Telles sont les observations faites par les deux académiciens en 1760. Ils retournèrent dans l’Angoumois en mai 1761, & à cette époque ils commencèrent à voir des papillons dans les espèces de cabinets ou de ménageries qu’ils avoient fait construire dans l’année précédente.
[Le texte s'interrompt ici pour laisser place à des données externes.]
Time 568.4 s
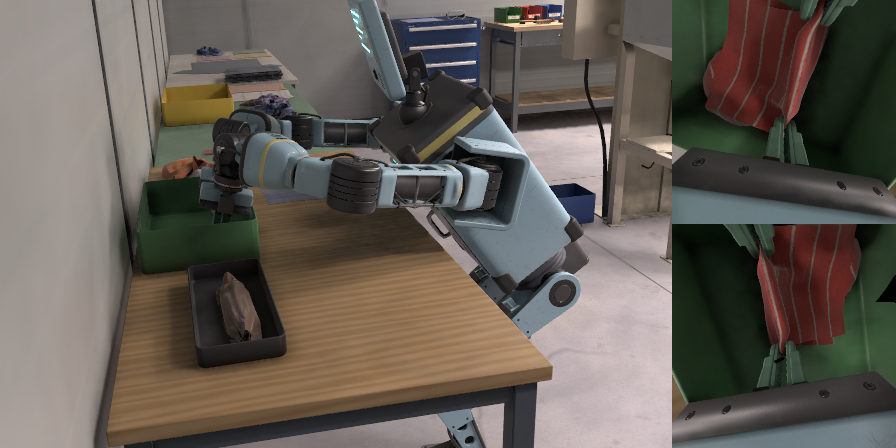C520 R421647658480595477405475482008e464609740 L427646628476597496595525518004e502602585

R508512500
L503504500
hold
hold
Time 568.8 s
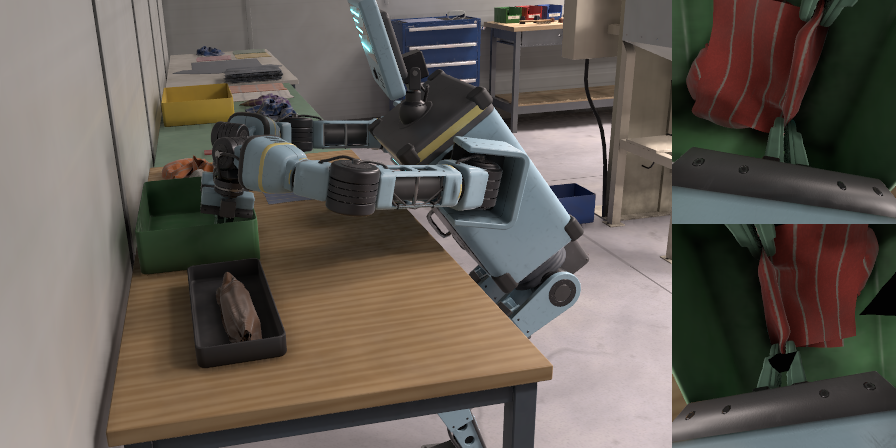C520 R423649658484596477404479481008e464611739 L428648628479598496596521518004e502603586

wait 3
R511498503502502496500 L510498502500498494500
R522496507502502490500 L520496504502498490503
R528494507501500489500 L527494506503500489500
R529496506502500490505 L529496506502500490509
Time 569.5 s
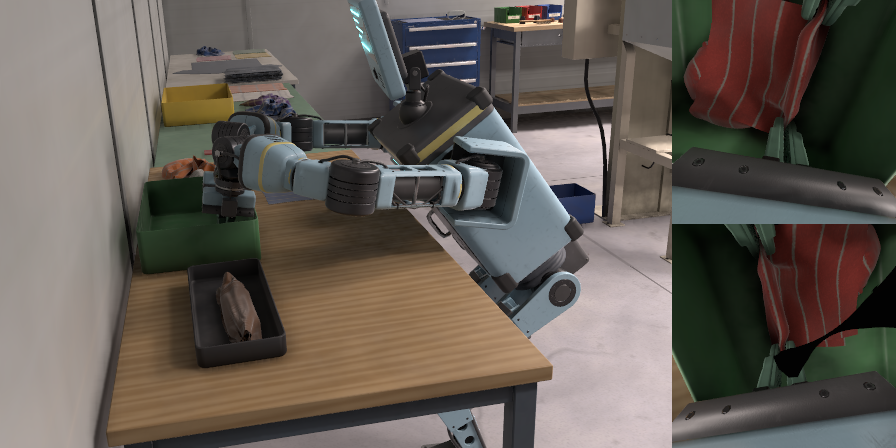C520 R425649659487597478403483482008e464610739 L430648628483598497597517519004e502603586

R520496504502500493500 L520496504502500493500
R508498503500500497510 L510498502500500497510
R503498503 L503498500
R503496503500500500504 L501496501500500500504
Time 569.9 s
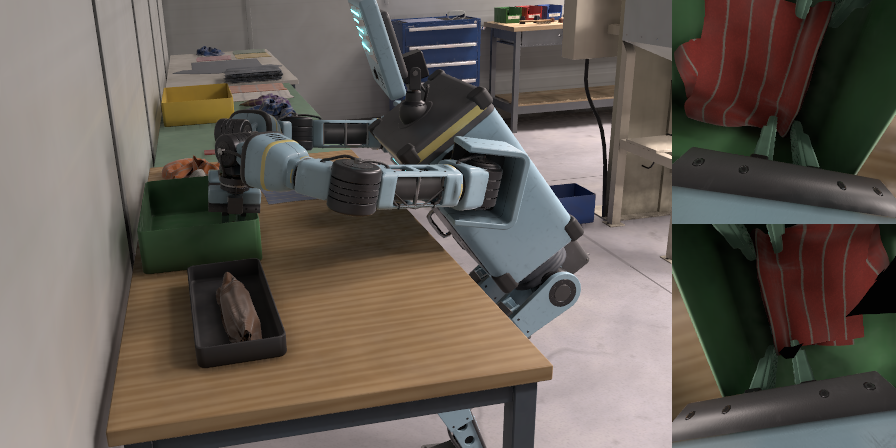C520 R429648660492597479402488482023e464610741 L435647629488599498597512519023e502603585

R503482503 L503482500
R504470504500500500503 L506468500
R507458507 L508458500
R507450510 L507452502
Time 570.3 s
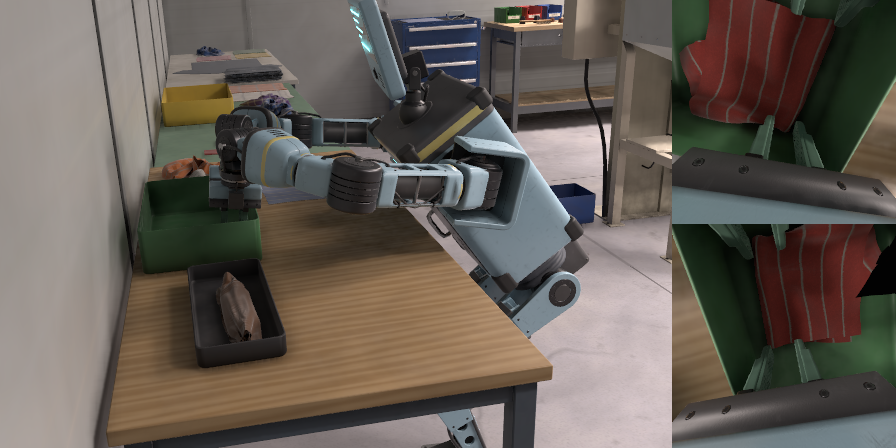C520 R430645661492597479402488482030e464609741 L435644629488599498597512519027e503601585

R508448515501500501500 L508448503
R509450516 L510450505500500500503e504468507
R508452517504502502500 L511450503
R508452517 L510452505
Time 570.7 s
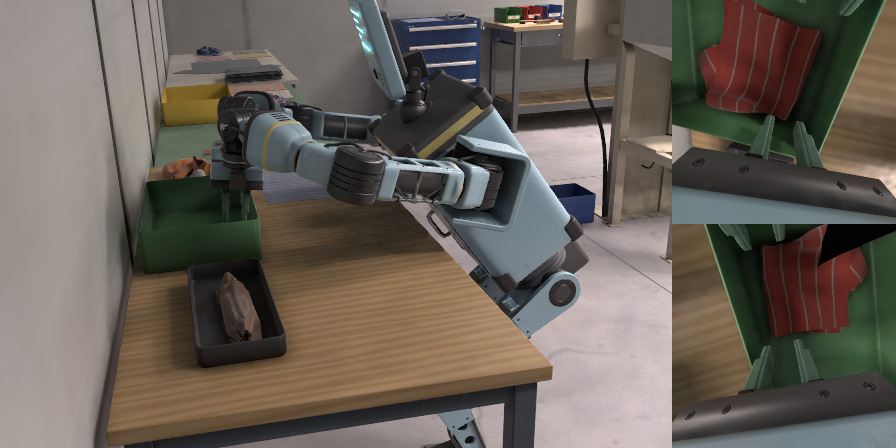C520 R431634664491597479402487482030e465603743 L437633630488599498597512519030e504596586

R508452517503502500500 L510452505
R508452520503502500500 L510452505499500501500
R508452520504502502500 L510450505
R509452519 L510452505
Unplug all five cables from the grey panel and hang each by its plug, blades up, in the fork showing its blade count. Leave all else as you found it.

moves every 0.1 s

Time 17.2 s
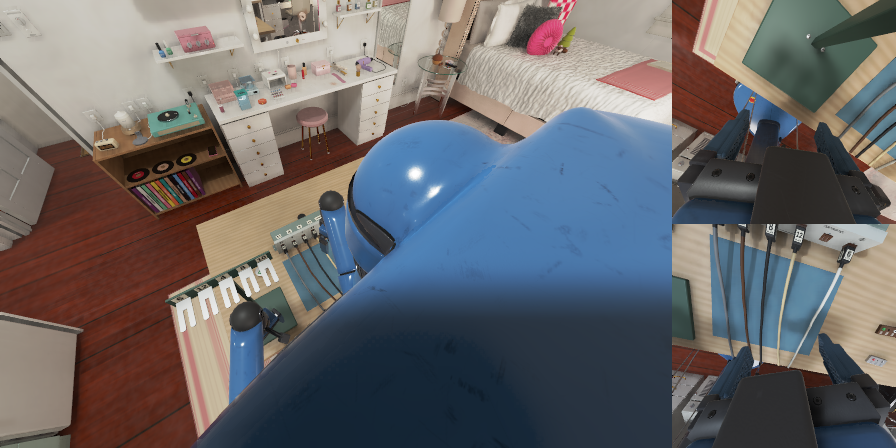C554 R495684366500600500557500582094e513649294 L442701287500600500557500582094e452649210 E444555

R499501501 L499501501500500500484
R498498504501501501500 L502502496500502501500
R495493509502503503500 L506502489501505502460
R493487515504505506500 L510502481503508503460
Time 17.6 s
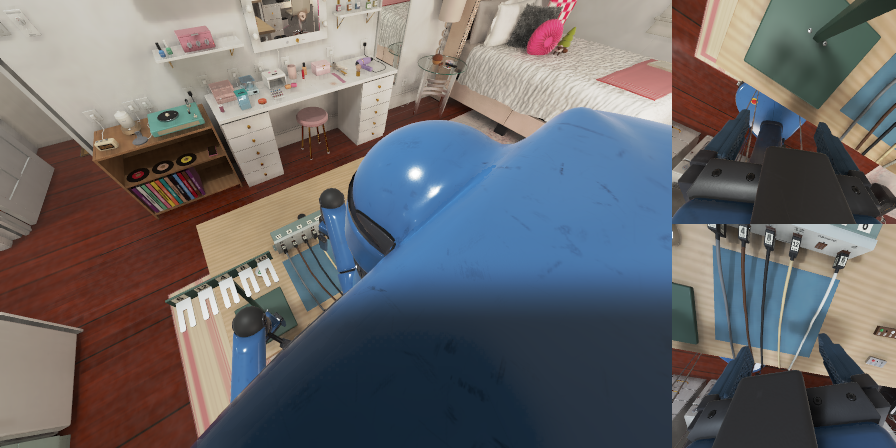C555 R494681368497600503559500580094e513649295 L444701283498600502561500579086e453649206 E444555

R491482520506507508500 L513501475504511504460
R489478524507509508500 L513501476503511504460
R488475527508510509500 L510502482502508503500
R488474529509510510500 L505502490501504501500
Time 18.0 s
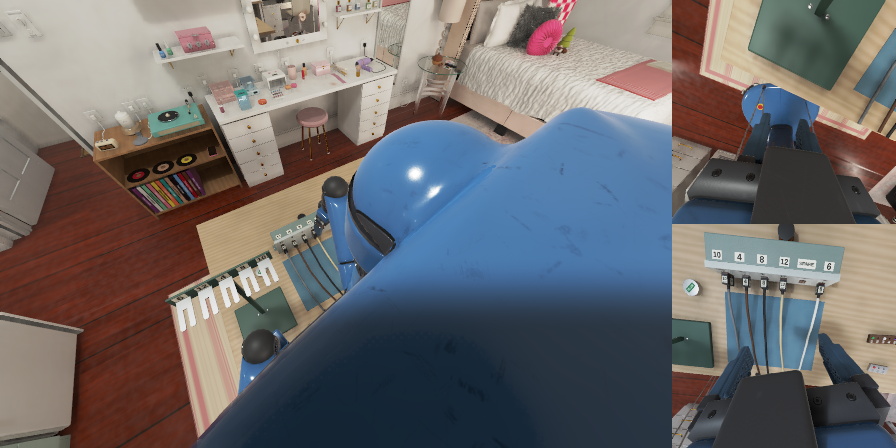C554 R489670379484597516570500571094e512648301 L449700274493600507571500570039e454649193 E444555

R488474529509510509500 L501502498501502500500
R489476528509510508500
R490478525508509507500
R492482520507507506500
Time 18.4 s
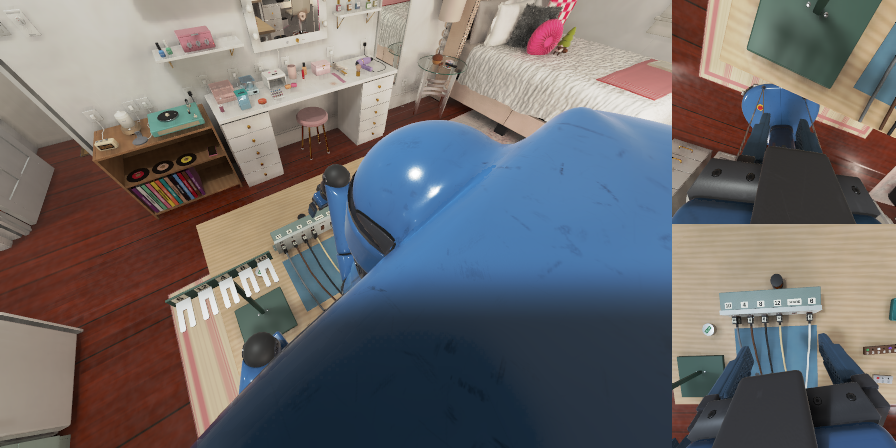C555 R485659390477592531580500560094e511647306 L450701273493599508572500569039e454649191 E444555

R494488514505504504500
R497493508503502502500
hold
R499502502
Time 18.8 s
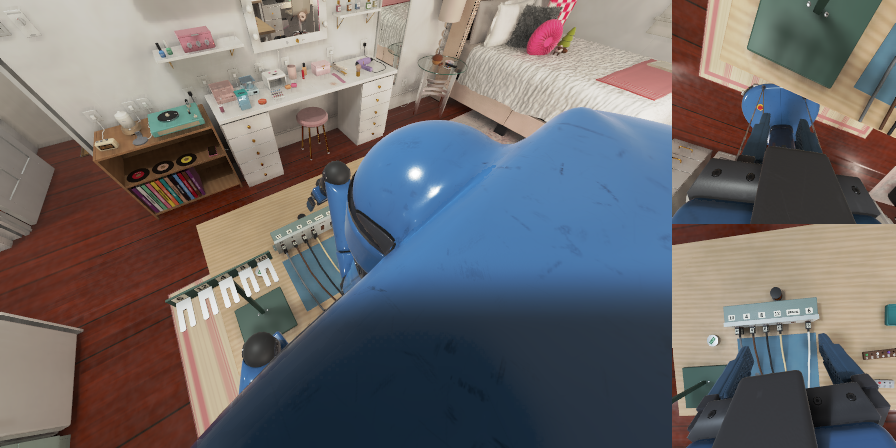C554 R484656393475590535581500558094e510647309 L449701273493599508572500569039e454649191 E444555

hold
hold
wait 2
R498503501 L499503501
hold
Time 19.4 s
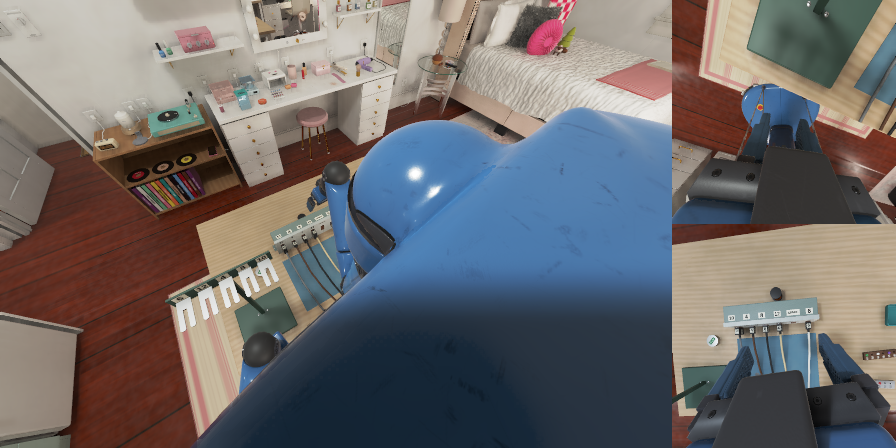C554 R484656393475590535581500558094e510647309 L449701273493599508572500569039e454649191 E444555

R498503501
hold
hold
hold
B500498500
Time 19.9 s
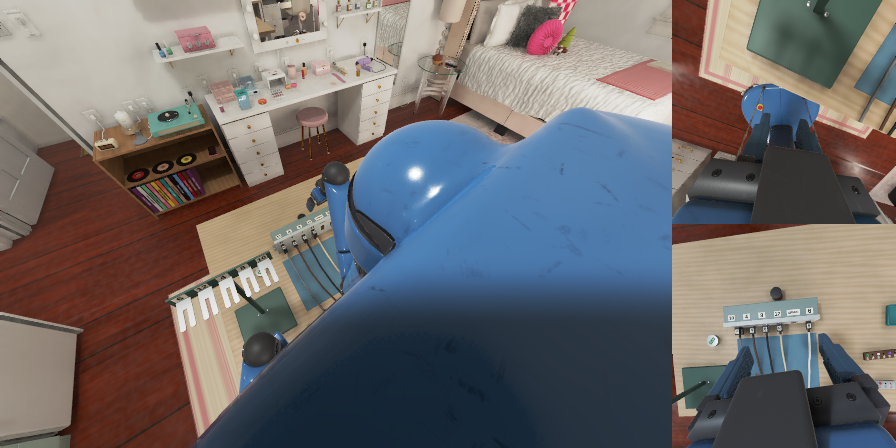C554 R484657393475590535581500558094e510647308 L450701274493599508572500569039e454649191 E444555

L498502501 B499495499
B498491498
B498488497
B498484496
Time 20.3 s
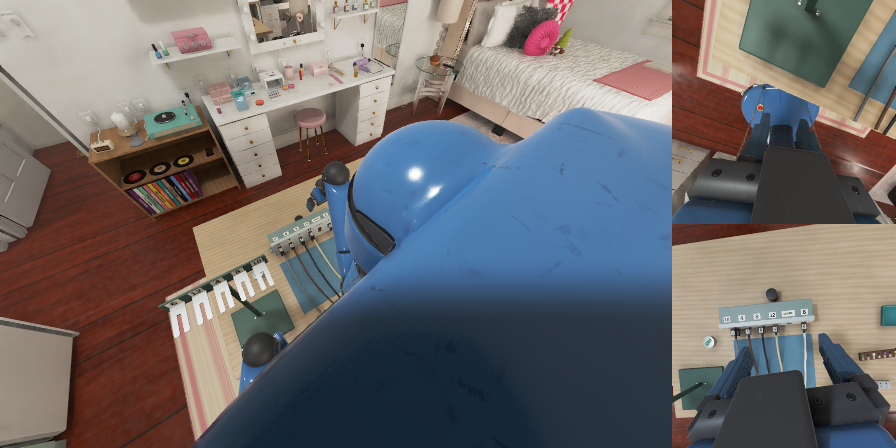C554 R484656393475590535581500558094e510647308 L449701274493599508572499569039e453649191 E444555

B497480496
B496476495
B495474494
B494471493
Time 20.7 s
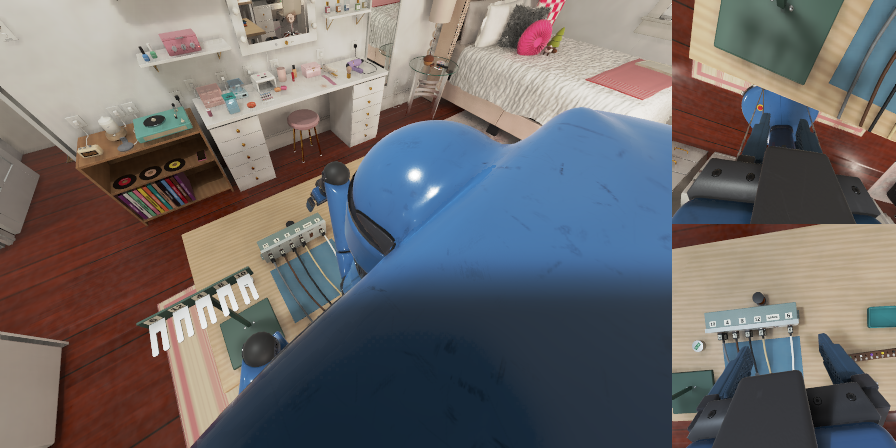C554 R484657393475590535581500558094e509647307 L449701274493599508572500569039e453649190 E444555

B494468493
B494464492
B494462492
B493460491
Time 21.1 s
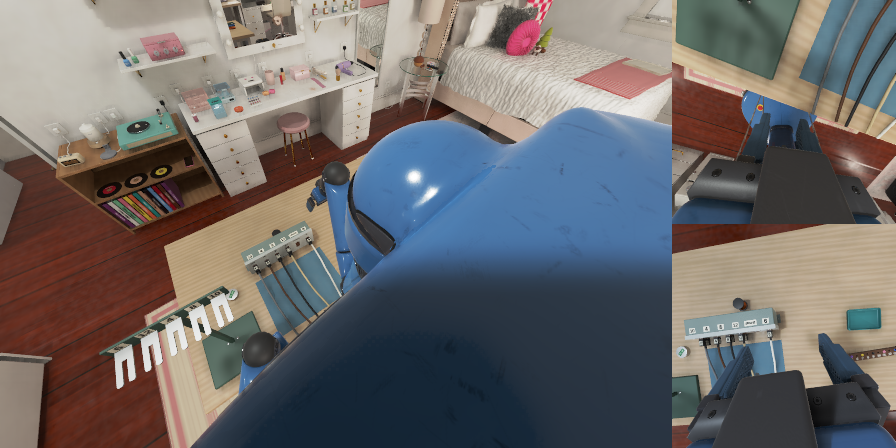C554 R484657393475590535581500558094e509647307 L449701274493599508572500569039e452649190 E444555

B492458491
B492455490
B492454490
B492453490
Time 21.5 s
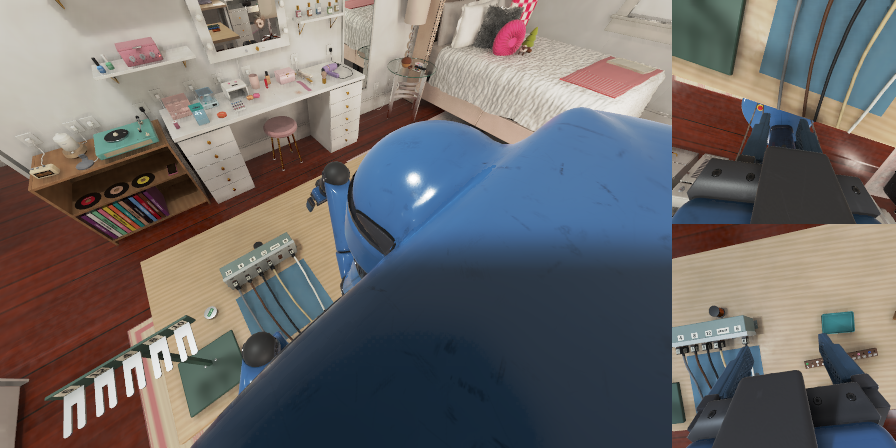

Ces premiers papillons éclos cherchoient a sortir par les fenêtres, & il n’en est pas ainsi de ceux qui naissent en automne ; ils restent sur le monceau de blé, & ne s’en écartent qu’autant qu’on les remue.[1]

Nous cherchâmes en vain ces insectes pendant le jour sur les champs semés en blé ; ils se tiennent cachés pendant le jour, sortent à la tombée de la nuit, & voltigent çà & là en se cherchant mutuellement pour s’accoupler sur les épis, quoique les grains soient encore maigres, dépourvus de substance farineuse, & peu propres dans ce moment à fournir une nourriture aux chenilles qui doivent éclore ; mais de ce moment à celui où l’insecte sort de l’œuf, le grain prend de la consistance.

Les œufs nouvellement déposés sur ces épis, sont blancs, & deviennent rougeâtres lorsque la chenille est prête à en sortir ; elle s’insinue ensuite dans le grain de blé, d’orge, &c. ainsi qu’il a été dit, & comme on le voit par le secours de la gravure.

Afin de pousser jusqu’au bout les connoissances sur la manière d’exister de ces insectes, nos académiciens voulurent se convaincre par l’expérience, si les chrysalides subsisteroient dans la terre pendant l’hiver, & en soutiendroient les rigueurs, étant exposés à toutes les intempéries de l’air ; ils vérifièrent les expériences que madame de Chasseneuil avoit déjà faites, & par lesquelles elle avoit appris que les chenilles y étoient vivantes, & aussi vigoureuses que la circonstance le permettoit.

Nos académiciens firent construire plusieurs boîtes, partagées suivant leur longueur, en trois parties égales, entièrement séparées l’une de l’autre, afin que les papillons de l’une ne pussent pas communiquer avec ceux de l’autre ; le tout étoit recouvert

  1. Note du Rédacteur. Je les ai vu à cette époque dans le Bas-Languedoc s’attacher contre les vitres, les toiles qui ferment les fenêtres, s’envoler lorsqu’ils ne trouvoient point d’obstacle. Cette différence vient sans doute du moins d’engourdissement de l’insecte, à cause de la chaleur plus forte qu’on éprouve dans cette saison en Languedoc. Je conviens cependant que ces papillons ne cherchoient pas à sortir avant neuf à dix heures du matin, & que, dans les journées de douze degrés de chaleur, ils ne quittoient pas le tas de blé. Plus le pays est chaud, & plus leur multiplication est prodigieuse : ils ont dans la récolte de 1783, causé un déchet de plus de 6 pour 100 dans le grenier.